This week Michael Tomlinson MP signed the Holocaust Educational Trust’s Book of Commitment, in doing so pledging his commitment to Holocaust Memorial Day and honouring those who were murdered during the Holocaust as well as paying tribute to the extraordinary Holocaust survivors who work tirelessly to educate young people.
Wednesday 27th January will mark the liberation of the Nazi concentration and death camp Auschwitz-Birkenau, the site of the largest mass murder in history.
In the weeks leading up to and after Holocaust Memorial Day, thousands of commemorative events will be arranged by schools, faith groups and community organisations across the country, remembering all the victims of the Holocaust and subsequent genocides.
After signing the Book of Commitment, Michael Tomlinson MP commented:
“Holocaust Memorial Day marks the anniversary of the liberation of the Nazi concentration and death camp Auschwitz-Birkenau – and is an important opportunity to remember the victims and survivors of the Holocaust and make sure they are not forgotten. I encourage all constituents to mark the day.”
Karen Pollock MBE, Chief Executive of the Holocaust Educational Trust, said:
“We are proud that Michael Tomlinson is supporting Holocaust Memorial Day. As we mark the 71st anniversary of the end of the Holocaust and the liberation of the concentration camps, it is vitally important that we both continue to remember and learn from the appalling events of the Holocaust – as well as ensuring that we continue to challenge anti-Semitism and all forms of bigotry.
About Holocaust Memorial Day
Holocaust Memorial Day was established following an MP’s visit to Auschwitz-Birkenau with the Holocaust Educational Trust. Moved by his visit, Andrew Dismore MP proposed a bill, “to introduce a day to learn and remember the Holocaust” on 30 June 1999.
The Holocaust Educational Trust has been closely involved in the establishment and development of Holocaust Memorial Day since its inception in 2000. Holocaust Memorial Day is now coordinated by the Holocaust Memorial Day Trust.
The theme for the UK Holocaust Memorial Day 2016 is ‘Don’t Stand By’.
About the Holocaust Educational Trust
The Holocaust Educational Trust was founded in 1988 during the passage of the War Crimes Act. Our aim is to raise awareness and understanding in schools and amongst the wider public of the Holocaust and its relevance today. We believe that the Holocaust must have a permanent place in our nation’s collective memory.
One of the Trust’s earliest achievements was to ensure that the Holocaust was included in the National Curriculum for England in 1991 – for Key Stage 3 students (11-14 year olds). The Holocaust has remained on the National Curriculum since then. We also successfully campaigned to have the assets of Holocaust victims and survivors released and returned to their rightful owners in the late 1990s.
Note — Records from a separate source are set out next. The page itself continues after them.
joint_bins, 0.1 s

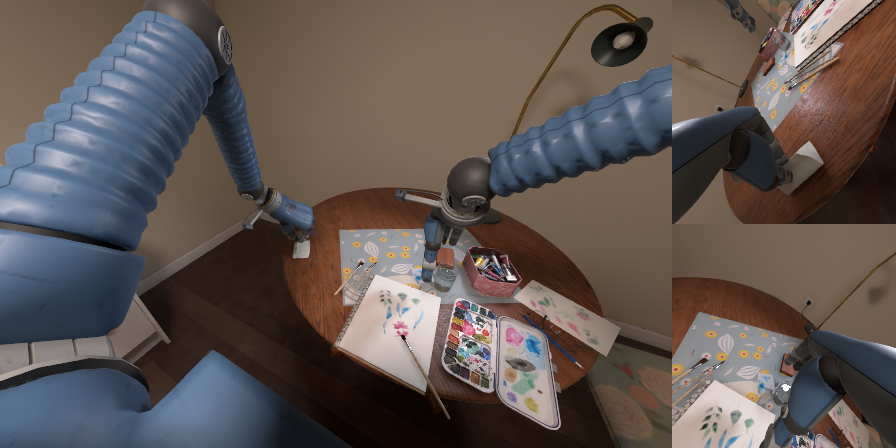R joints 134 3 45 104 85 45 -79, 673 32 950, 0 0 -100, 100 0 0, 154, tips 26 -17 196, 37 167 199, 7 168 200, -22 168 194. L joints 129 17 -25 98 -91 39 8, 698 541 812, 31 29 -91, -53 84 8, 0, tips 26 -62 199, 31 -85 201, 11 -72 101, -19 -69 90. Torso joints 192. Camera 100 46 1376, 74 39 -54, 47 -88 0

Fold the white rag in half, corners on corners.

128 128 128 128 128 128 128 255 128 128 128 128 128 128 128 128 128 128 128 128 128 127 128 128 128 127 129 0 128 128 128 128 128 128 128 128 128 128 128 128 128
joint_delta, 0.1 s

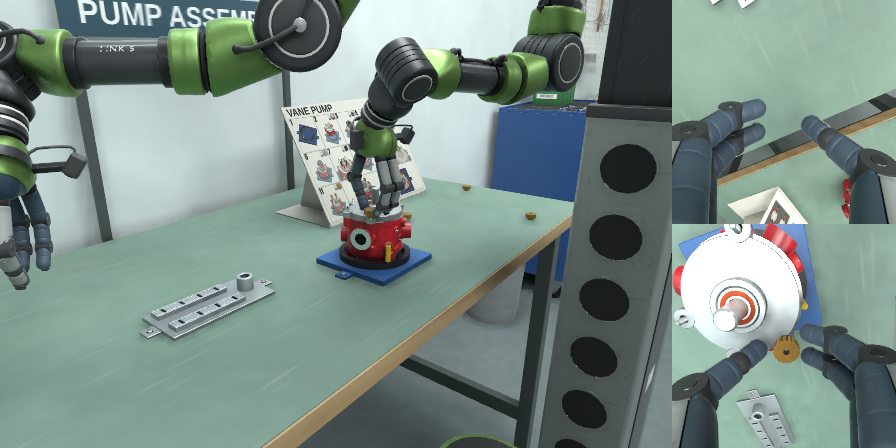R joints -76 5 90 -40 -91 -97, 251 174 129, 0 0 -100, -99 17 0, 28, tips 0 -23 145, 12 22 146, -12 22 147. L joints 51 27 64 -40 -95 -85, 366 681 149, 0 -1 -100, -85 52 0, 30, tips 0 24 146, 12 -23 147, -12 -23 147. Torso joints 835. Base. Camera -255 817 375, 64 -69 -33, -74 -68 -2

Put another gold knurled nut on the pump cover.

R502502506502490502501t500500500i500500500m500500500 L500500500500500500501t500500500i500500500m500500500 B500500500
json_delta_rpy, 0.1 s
Since 1999 the Trust’s Lessons from Auschwitz Project has given thousands of post-16 students and teachers the opportunity to visit the Nazi concentration and death camp Auschwitz-Birkenau as part of a four-part educational programme. Since 2006 the Project has received Government funding.
Having played a crucial role in the establishment of Holocaust Memorial Day in the UK in 2001, the Trust continues to play a key role in the delivery of this national commemorative day.
In 2010 the Government issued a new award to recognise the British men and women who came to the aid of Jewish people and other persecuted groups during the Holocaust – as a direct result of an initiative by the Trust to raise their profile and secure formal recognition for them.
At the Holocaust Educational Trust’s Appeal Dinner in September 2013, the Prime Minister announced the establishment of a national Holocaust Commission to establish what further measures should be taken to ensure a lasting memorial to the Holocaust in this country. In January 2015, the Prime Minister, with cross-party support, endorsed the recommendations of the Commission, which will include a striking new national memorial and accompanying learning centre by 2020.
In January 2015, the Chancellor of the Exchequer announced that the Royal Mint has commissioned a special commemorative medal to mark 70 years since the end of the Holocaust, an initiative of the Holocaust Educational Trust.
We work in schools, colleges and higher education institutions, providing teacher training workshops and lectures, as well as teaching aids and resource materials.